But the inversions don't stay momentarily and then move on. They hang around, trapping smoke and exhaust in the valleys that cradle the region's largest populations.
Boise. Salt Lake City. Elko, Nev. Missoula. Albuquerque. Spokane. They're all places where smog builds up, visibility goes down and a burning throat and cough are the norm.
He has studied the phenomenon for years and sees a way to reduce the gunk in the air as the problem worsens with growth. In 1990, the population of Ada and Canyon counties in the Boise valley was 296,000. It was an estimated 485,000 by mid-2002.
Dawson is in the middle of a two-year study of the valley's inversions, financed by the federal government. When a stagnant system sets up, as it did in late November and early December 2002, he measures temperatures and winds to correlate how the weather affects the air quality.
He has also been working with Timberline High School students, who are measuring air pollution levels and trying to set up a network of schools across the valley to do the same.
"We're educating the stakeholders," chemistry instructor Neil Greeley said. "In five, 10, 15 years, these kids are going to be living here and hearing about light rail transportation, car traffic. They're going to be hearing the issues."
Dawson said the Boise valley has the perfect geological features for prolonged winter inversions. It's ringed by the Boise Front to the east, Owyhee Mountains to the south and Oregon's Blue Mountains to the west.
"The valley acts like a dam with the mountains around it," he said.
But certain meteorological events must coincide to create the inversions.
First, he said, are the winter high pressure systems that regularly set up over the Great Basin region. The denser cold air sinks into the valleys, and the high pressure acts as a cap. It traps the wood smoke being pumped from homes and exhaust fumes from automobiles. Visibility drops and temperatures plunge.
Only above the cap - up a thousand feet or so - is the sky blue again and temperatures relatively balmy.
The situation can last for days or weeks until another weather system finally drives out the high.
In the November 2002 inversion:
n A high-pressure ridge was present and kicked off the stagnant period. The pollution started accumulating by Thanksgiving, worsened by the fact that more people stay home during the holidays and increase wood smoke emissions.

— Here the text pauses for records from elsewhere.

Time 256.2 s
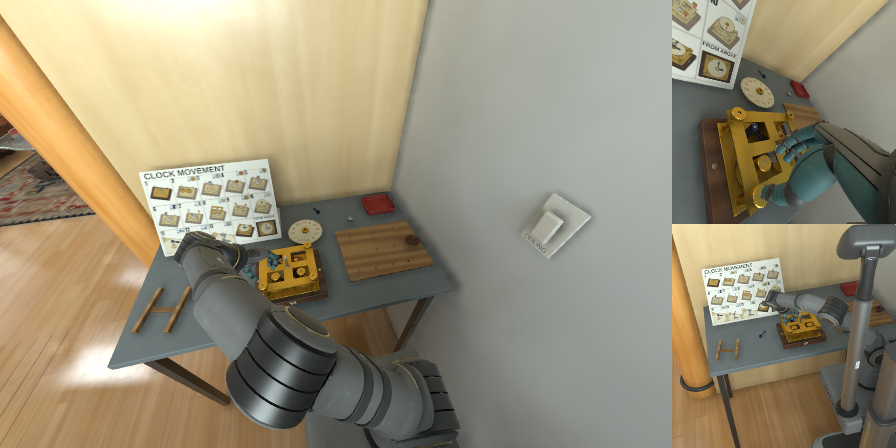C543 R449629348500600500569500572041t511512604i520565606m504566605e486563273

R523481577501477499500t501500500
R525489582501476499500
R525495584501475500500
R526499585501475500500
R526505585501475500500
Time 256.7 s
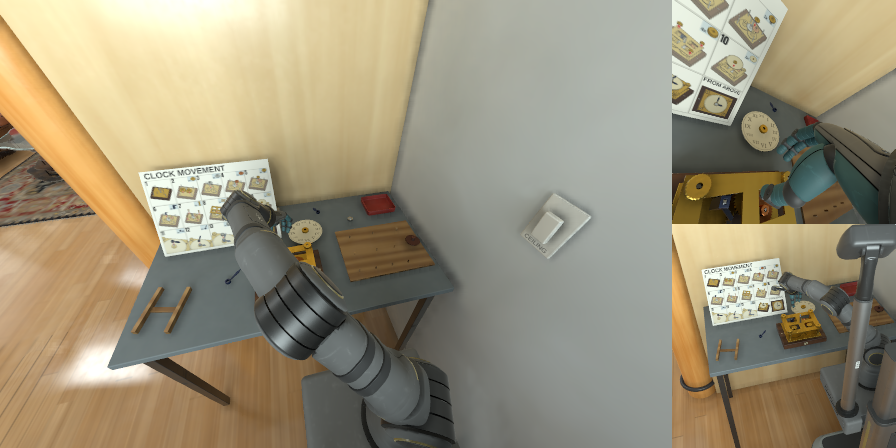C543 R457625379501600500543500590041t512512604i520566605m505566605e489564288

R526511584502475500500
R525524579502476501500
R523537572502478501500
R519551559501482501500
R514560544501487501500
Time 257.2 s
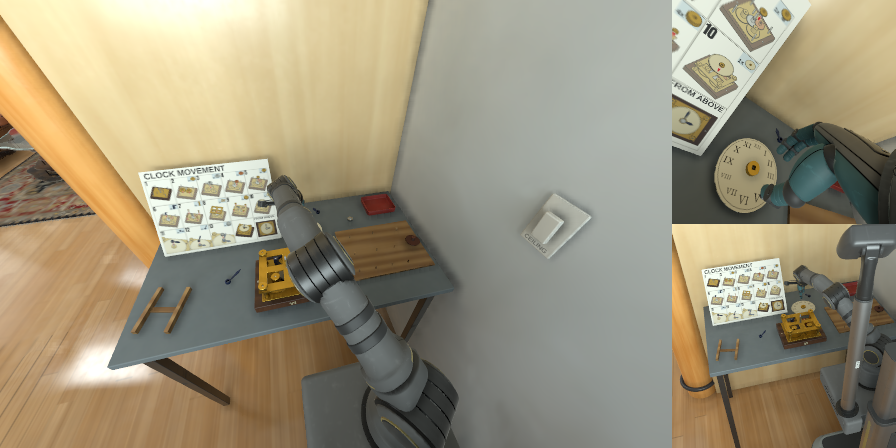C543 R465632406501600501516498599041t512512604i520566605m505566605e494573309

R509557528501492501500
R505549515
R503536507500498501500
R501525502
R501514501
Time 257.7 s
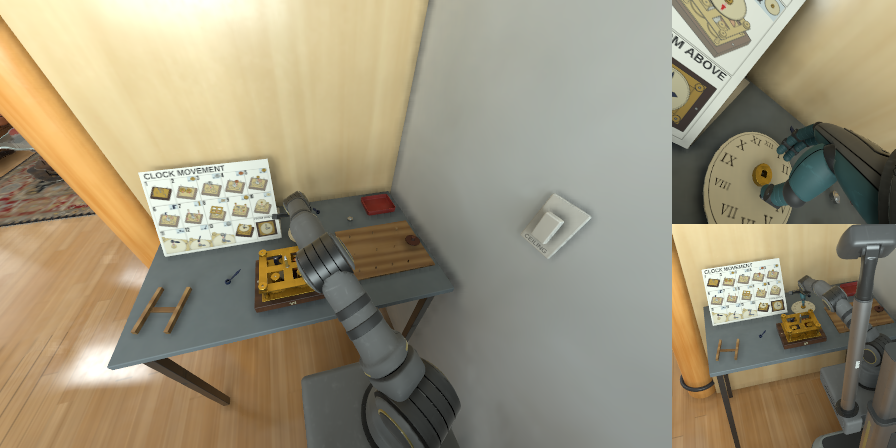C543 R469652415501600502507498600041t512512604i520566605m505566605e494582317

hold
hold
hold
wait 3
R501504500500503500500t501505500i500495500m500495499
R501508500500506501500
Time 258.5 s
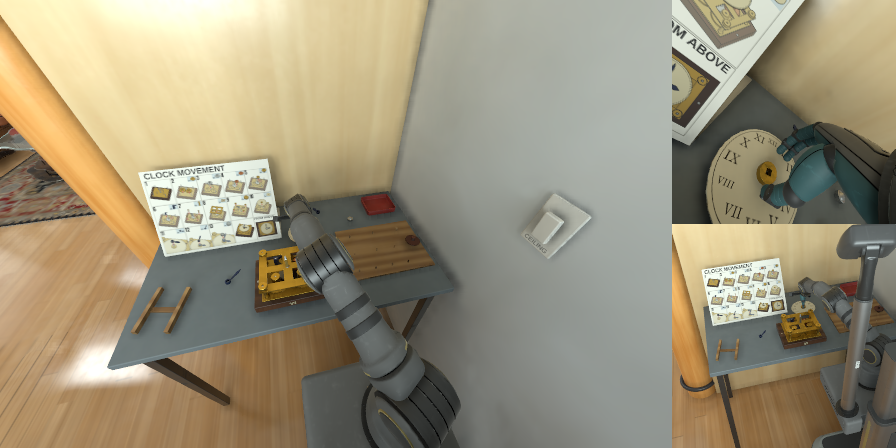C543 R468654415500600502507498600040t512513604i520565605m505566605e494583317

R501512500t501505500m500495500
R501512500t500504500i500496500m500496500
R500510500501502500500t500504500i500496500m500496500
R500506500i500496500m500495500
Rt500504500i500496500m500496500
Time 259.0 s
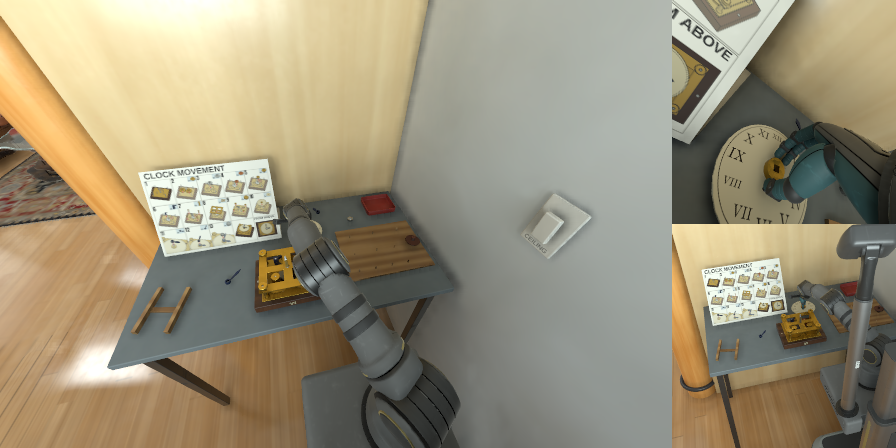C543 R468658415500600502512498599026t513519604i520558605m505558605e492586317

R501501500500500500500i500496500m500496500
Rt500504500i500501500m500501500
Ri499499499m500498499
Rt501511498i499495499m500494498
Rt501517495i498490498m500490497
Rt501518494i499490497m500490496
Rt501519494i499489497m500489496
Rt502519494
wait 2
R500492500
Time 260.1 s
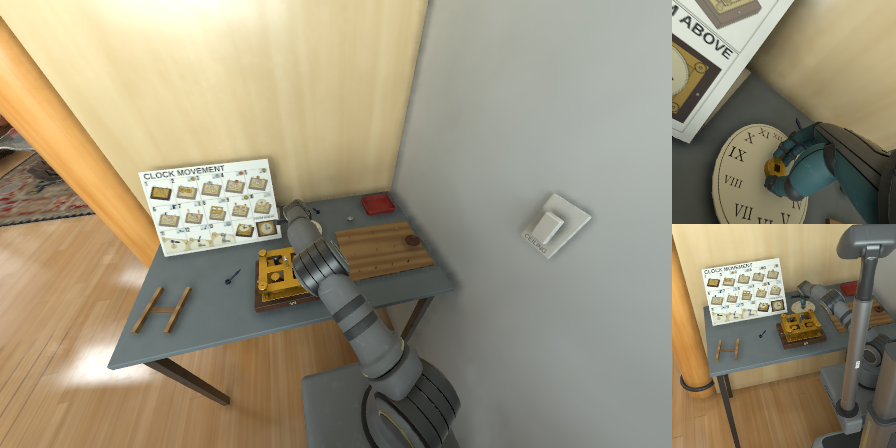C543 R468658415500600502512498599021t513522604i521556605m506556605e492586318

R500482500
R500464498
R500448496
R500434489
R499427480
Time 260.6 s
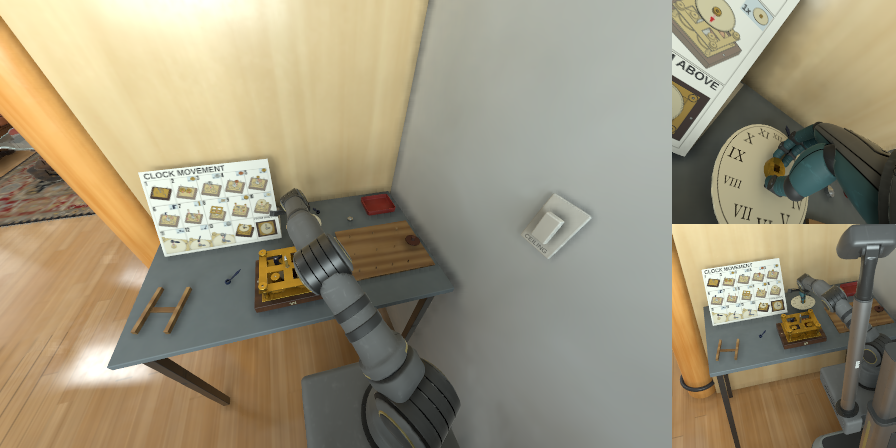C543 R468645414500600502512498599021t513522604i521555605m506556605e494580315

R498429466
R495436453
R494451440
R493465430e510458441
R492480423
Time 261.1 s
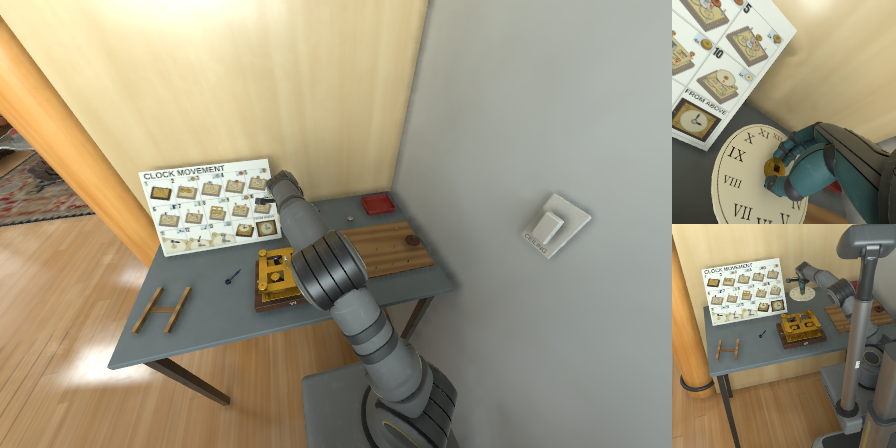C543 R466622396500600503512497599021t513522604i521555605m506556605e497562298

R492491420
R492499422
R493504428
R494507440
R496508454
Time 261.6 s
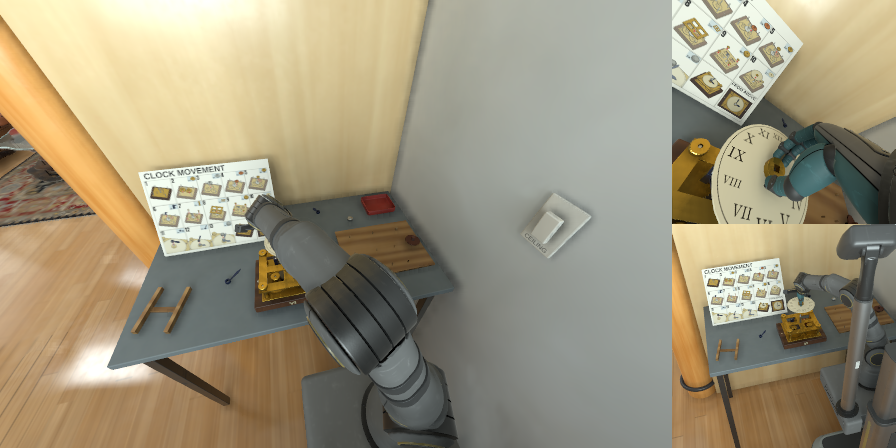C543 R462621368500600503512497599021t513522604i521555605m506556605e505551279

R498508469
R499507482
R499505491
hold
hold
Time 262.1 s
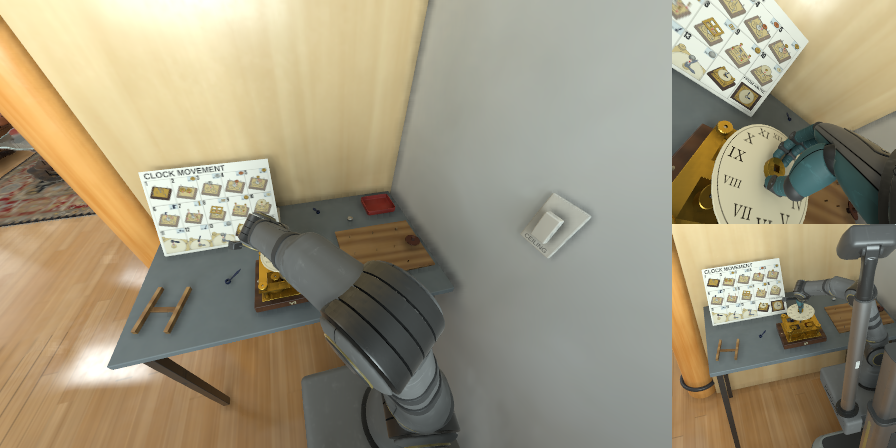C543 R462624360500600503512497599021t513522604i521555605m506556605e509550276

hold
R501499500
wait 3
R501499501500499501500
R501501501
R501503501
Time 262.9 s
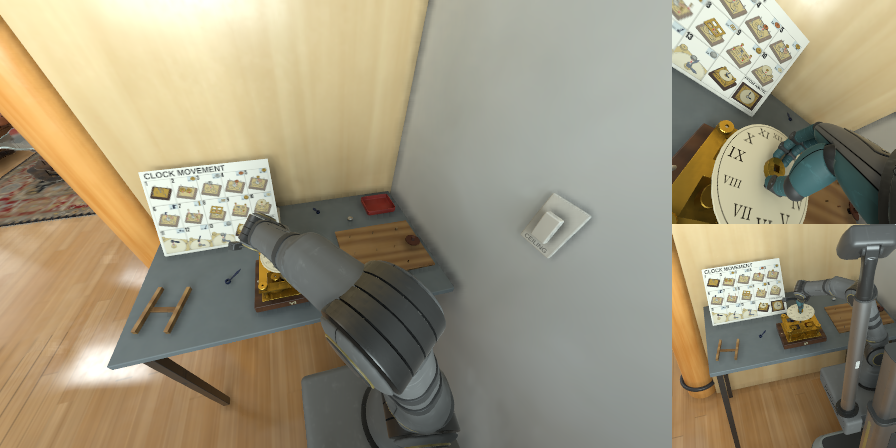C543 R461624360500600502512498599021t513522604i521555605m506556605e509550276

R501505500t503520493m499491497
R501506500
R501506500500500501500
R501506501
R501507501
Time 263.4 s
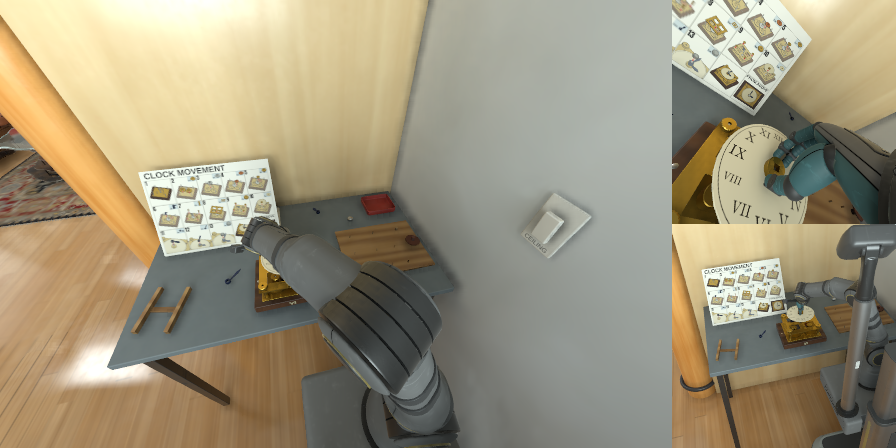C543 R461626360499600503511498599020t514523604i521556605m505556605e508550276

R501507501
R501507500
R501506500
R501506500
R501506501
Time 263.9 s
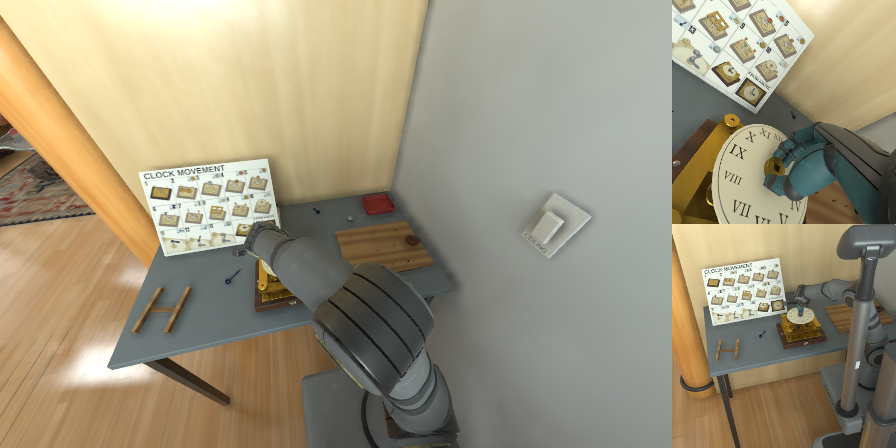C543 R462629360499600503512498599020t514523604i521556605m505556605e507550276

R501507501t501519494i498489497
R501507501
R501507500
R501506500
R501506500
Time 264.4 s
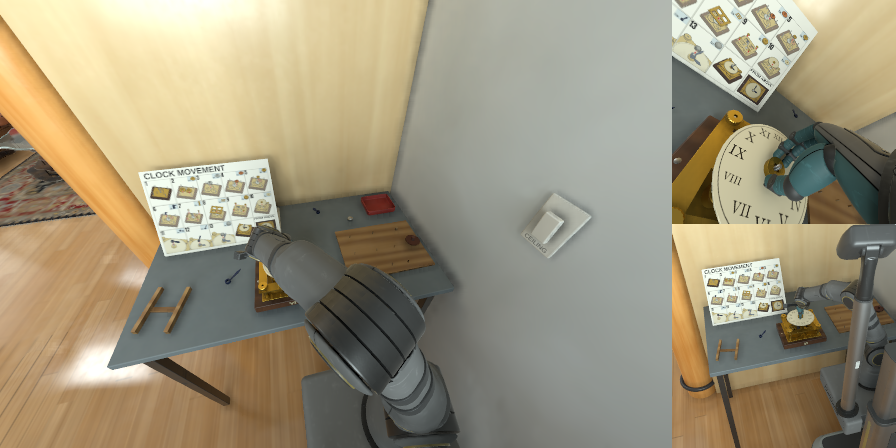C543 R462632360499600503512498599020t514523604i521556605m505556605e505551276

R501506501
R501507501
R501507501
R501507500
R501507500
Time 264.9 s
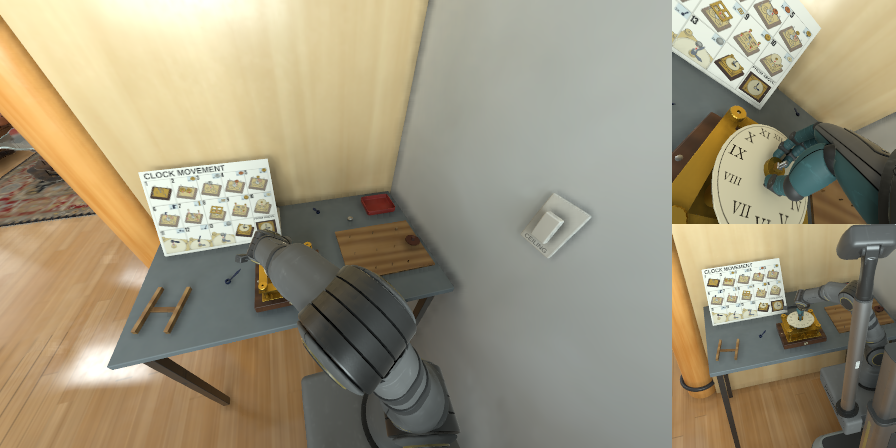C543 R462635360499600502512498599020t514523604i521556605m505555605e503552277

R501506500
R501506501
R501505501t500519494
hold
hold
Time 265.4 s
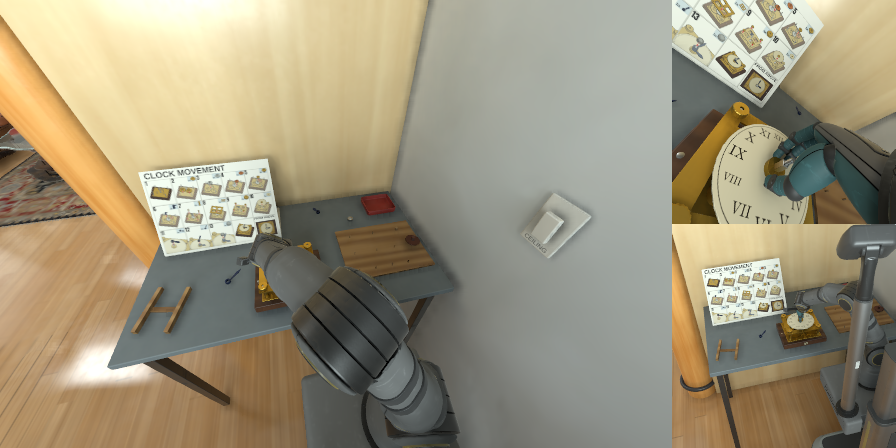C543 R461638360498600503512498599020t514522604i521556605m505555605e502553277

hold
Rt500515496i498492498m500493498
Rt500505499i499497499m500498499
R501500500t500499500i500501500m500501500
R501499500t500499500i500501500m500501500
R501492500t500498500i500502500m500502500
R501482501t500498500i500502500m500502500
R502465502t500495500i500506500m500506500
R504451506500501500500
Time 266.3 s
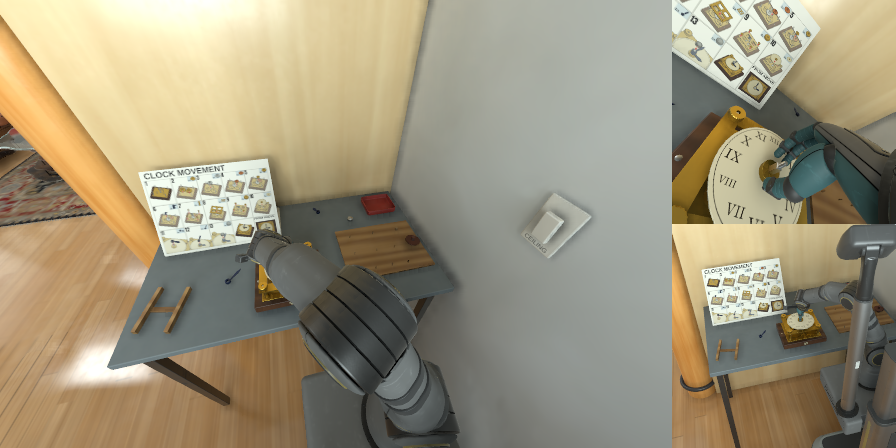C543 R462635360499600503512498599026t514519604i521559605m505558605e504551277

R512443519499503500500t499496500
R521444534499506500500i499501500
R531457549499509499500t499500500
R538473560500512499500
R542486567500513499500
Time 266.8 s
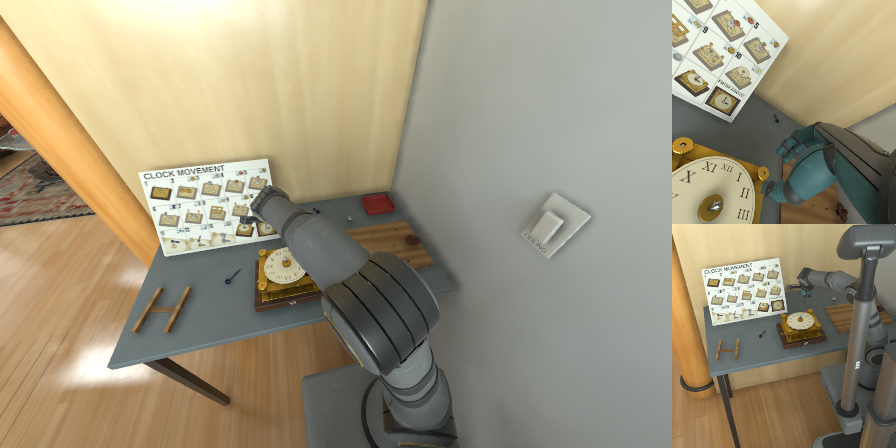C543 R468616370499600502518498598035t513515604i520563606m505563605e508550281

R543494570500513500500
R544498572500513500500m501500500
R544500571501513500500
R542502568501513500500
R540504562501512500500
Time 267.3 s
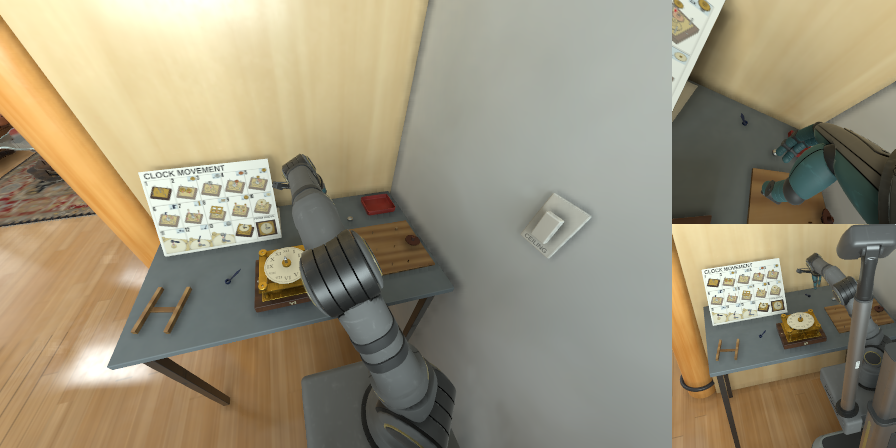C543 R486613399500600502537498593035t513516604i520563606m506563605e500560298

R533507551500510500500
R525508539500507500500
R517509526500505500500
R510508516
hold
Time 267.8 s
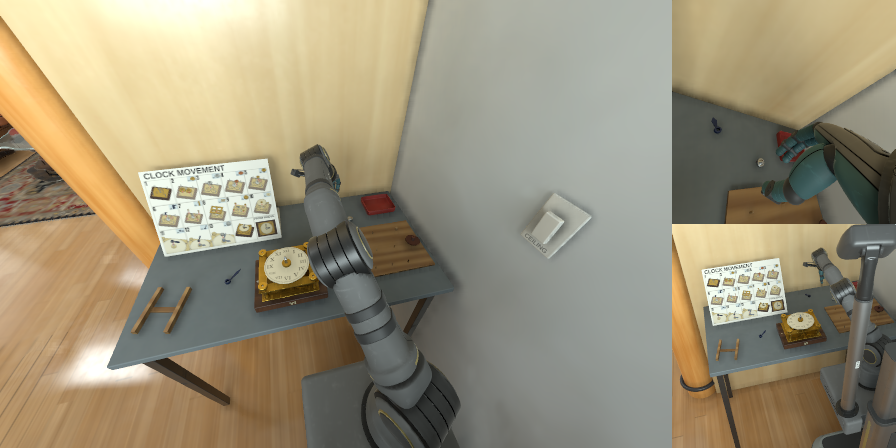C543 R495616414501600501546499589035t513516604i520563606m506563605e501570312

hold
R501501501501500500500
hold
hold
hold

n By Dec. 4, pollution hit its highest level in 10 years. Air quality was unhealthy for the elderly and those with lung ailments. Wood burning and open burning were banned, and people were urged to limit driving.
"If you put human beings in an ambient environment like an inversion, everybody is affected," said Dale Stephenson, Boise State's environmental health director who is working with Dawson. "You're putting agents in the lungs that have to be dealt with by the pulmonary system to clean them out."
n On Dec. 7, fog shut down the Boise airport. Dawson said the mist can actually improve the air quality near the surface by forming around the particulates and dropping them to the ground.
n Two days later, the high ridge was finally driven east and the valley cleared.
Dawson is also working with electrical and computer engineering professor Joe Hartman, who is perfecting sensors to gauge air pollution around the Boise Airport for the Federal Aviation Administration. And Boise State is beefing up its computer capability to handle complex weather modeling.
Dawson looks ahead to when that technology will let officials know in advance that inversions are setting up.
"If we can use these models to get a forecast, we can maybe look a day or two in advance and let managers, local officials know we have a threat coming up, a serious inversion that's going to get stronger," he said. "That's our goal and our hope."
Boise's stagnant conditions could someday force motorists to take public transportation during severe periods and impose limits on industries releasing pollutants into the air. Controls on wood burning are already in effect.
Stephenson said Boise's inversions are hard on the elderly with pulmonary problems and on children whose pulmonary systems are developing.
Unlike international cities such as Mexico City where pollution takes a backseat to higher priorities like food and shelter, Stephenson said the American "standard of living allows us to be proactive to attack air quality. We're fortunate the United States makes it a priority to do it. Only rich countries can do that."